Invited expert at a church council

Peritus (Latin for "expert"; plural periti) is the title given to Roman Catholic theologians attending an ecumenical council to give advice. At the Second Vatican Council (also known as 'Vatican II'), some periti accompanied individual bishops or groups of bishops from various countries. Others were formally appointed advisers to the whole Council.

The periti of Vatican II, although their official status designated them as at the service of the council, were most often at the service of one of the two major currents which were counterposed at the Council: on the one hand, on the side of reforms in the church (in favor of ideas such as acceptance of religious freedom, revision of church–state relations, reassessment of relations with other religions); or, on the other hand, on the side of the 'traditionalists', who generally did not support changes to doctrine or to the ways in which the Church engaged in and with the world. This latter grouping espoused a continuing clash of Catholicism with certain other institutions and more 'modern' ideas and parts of society seen as problematic, as had been seen since at least the Councils of Trent and Vatican I (this was especially true for the experts close to the major grouping of traditionalists for Vatican II, Coetus Internationalis Patrum (Group of International Fathers)).

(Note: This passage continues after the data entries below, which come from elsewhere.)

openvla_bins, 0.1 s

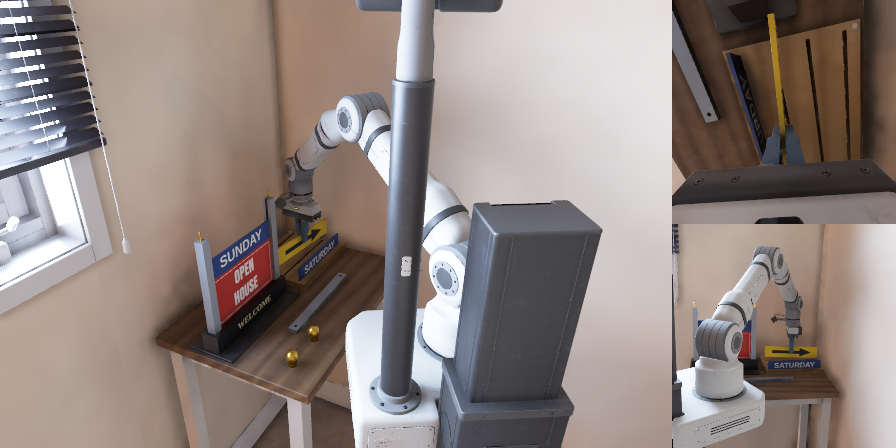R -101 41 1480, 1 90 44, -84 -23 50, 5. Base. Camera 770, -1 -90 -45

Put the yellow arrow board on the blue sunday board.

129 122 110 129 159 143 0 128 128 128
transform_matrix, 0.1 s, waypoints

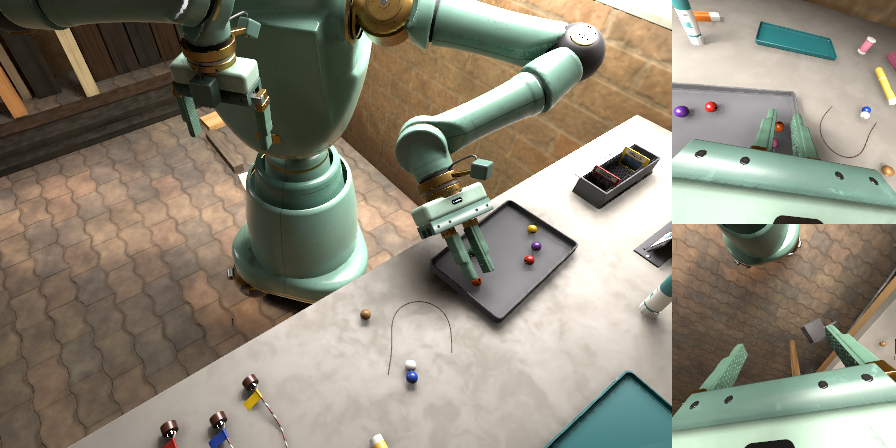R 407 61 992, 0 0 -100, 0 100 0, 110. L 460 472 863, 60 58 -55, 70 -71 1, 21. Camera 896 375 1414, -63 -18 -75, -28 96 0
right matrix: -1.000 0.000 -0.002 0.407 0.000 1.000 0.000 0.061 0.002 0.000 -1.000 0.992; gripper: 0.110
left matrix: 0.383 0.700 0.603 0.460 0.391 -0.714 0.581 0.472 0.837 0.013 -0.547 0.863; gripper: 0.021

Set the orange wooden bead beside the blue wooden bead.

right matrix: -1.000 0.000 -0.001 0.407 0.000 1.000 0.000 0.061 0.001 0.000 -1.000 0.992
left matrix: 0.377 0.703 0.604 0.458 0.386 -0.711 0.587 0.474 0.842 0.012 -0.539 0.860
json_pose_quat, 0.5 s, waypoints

A leading reform-minded peritus, Fr (later Cardinal) Yves Congar served as a consultant to the council upon the invitation of Pope John XXIII, but was hired as personal and expert theologian (peritus) at the council to Bishop Jean-Julien Weber of Strasbourg. This allowed him to attend all the general sessions and participate in discussions of any Commission to which he was invited.

Periti from the United States at Vatican II were numerous. Altogether 109 US theologian experts were recognised over the four sessions of the Council.